Deepest apologies to Edward Hopper
I’m writing this from deepsec, where I just finished my talk [slides] about dynamic instrumentation. It was a wrap up of what I did last year with Pin (malware analysis, unpacking) and a Javascript deobfuscator I didn’t blog about.
Some of you might be happy to know that the tools are now available at Google code:
- Crême Brûlée: Javascript deobfuscation using dynamic instrumentation
- Tarte Tatin Tools: my set of pintools for tracing and unpacking (including an IDA Python script)
As you might guess, the tools are more prototypes than anything else, and I advise you to use them only if you feel really adventurous.

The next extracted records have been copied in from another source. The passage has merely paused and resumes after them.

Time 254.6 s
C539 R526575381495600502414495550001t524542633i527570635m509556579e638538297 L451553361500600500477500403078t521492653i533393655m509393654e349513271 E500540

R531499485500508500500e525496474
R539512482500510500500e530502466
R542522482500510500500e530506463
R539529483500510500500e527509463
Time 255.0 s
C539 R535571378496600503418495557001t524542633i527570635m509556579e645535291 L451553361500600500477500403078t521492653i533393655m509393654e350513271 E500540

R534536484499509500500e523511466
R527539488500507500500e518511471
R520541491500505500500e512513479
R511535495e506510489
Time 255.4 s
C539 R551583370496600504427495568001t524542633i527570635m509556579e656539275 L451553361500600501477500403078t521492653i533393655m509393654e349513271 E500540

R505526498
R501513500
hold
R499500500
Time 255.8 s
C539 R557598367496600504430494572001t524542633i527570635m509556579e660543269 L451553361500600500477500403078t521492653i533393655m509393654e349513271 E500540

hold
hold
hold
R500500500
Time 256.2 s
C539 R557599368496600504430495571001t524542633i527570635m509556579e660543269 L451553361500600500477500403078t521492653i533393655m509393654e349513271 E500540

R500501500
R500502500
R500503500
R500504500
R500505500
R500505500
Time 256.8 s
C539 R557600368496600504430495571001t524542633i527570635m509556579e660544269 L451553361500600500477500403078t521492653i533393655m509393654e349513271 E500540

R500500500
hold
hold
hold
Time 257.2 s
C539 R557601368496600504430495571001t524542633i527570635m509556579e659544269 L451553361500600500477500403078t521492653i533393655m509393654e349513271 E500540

The Sad State of Reverse Engineering
When you look at software engineering as a research field, you can see some pretty serious progress there. There are amazing projects like PyPy and LLVM, massive optimizations in gcc and JIT compilers (HotSpot, Psyco, TraceMonkey). Compared to that, I have the impression that the reverse engineering community did not produce any significant results. What we have is disassemblers, that is to say parsers.
To make things even worse, the more advanced tools used in RE have been created for a totally different purpose (think Pin, VEX, QEMU, Bochs, virtualization…). Some nice works are being performed by folks like Sean Heelan, Silvio Cesare, the Sogeti R&D team (metasm, fuzzgrind) and the BitBlaze team (TEMU, Vine). But overall I can see no open, community-driven, formally sound approach. The tools are either not FOSS, limited in scope, or just not-that-reusable.
There is a number of potential factors to explain the situation:
- reversers are not developers (this, I think, is a big factor)
- reversers are solitary, basement programmers (not to mention cheese pops and japanese tentacle porn)
- the complexity of x86 + Windows makes the entry cost too high for academics
We are therefore left with a research niche with virtually no academics, little to no developer community, that still pumps some big bucks. The only player left is the security industry, i.e. corporations which have absolutely no incentive to solve the problem.
Did I miss something, or is the picture really that grim?